The Jamaican oral tradition tells us about all the concepts that its inhabitants have about learned concepts and experience about them, in this culture floral inheritance is very common and that they have diseases as a cure with plants and they also solve many problems.

The Jamaican Society is a combination of characteristics of people with different beliefs, cultures, phenotypes and other things that change to each person. Really a Jamaican is a people with different cultures in a human that have Chinese, European, African and Indian traditions   between others. According to Meckel B Beecheer (2010) “For over 200 years, Jamaican culture has been largely dependent on oral history and traditions to achieve continuity. With the improvement in literacy around the world, cultural identities are being formed through activities that are linked to literacy. Literacy has thus become an essential part of a person’s concept of his/ her culture and personhood” («Oral traditions: A view from Jamaica - Panorama - TakingITGlobal», 2010)

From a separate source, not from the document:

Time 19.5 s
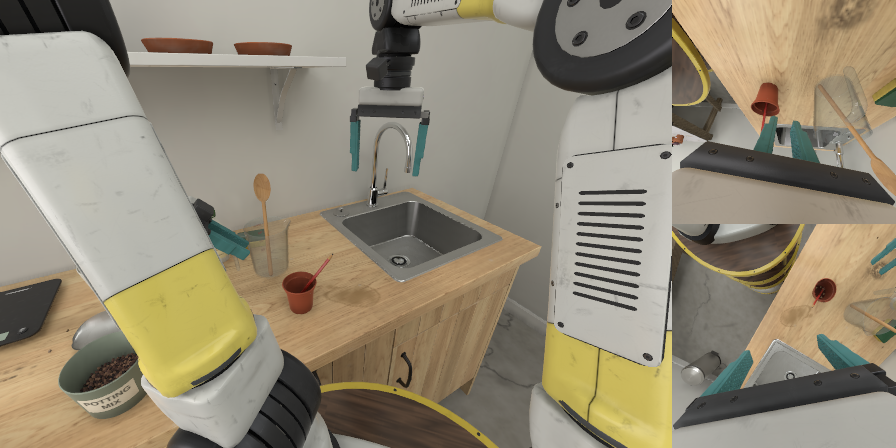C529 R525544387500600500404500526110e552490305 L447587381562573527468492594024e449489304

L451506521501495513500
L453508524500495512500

In the research process I find that the learning`s concept of the culture has been identified historically through written communication, most of the cultural knowledge that we have today and that has been told to other people has been shown through oral traditions such as poems, theater, musical performances, storytelling among others because these have not been transcribed into books that contain complete and correct information.

Jamaica is an English-speaking country, its official dialect, Patois, has many characteristics of a language, i.e. syntax, spelling etc. But there is yet to be a formal arrangement of the language. Patois is an important aspect of our Jamaican identity and is mostly passed from generation to generation through oral traditions («Oral traditions: A view from Jamaica - Panorama - TakingITGlobal», 2010) 

Conclusions about Unit 2

Being able to express an idea, a thought, a theory or a simple order will always need something as important as communication, regardless of the way it is always, there must be clear key concepts such as language, communication, language, culture and All this from the teaching perspective must be instilled and strengthened for a good development and student performance, facilitating in a better way to be able to exchange what we have to say. The knowledge of a language is really very difficult to separate it from the development of each one

There are many types of forms of communication such as oral communication, written communication among others that we must be very clear about the importance of each one, but today we are going to emphasize the importance of our traditions in oral language since this has been the main in the development of the human being thus influencing the development of communication skills such as speaking and listening in student.

Oral traditions have been in the world for many years before the written traditions and evidence of this are the songs, poems and many examples of recitations that show important aspects of life and culture of all countries because the written was created many years later, and yet despite the fact that many countries their communication is practically written their principles and cultural values have always been in the oral traditions so much that in many cultures relevant data have started to be lost because new generations have left aside that knowledge and those who really know and practice it are dying.

The importance of oral traditions makes the nuclei or societies that do so more relevant and considerate of the elders since they are the ones who have the knowledge and really value it, making respect for the elderly much greater since it is thought that they have the knowledge and therefore are the ones who spread it through others.

"Every time an Elder die, it is like a library has burned down."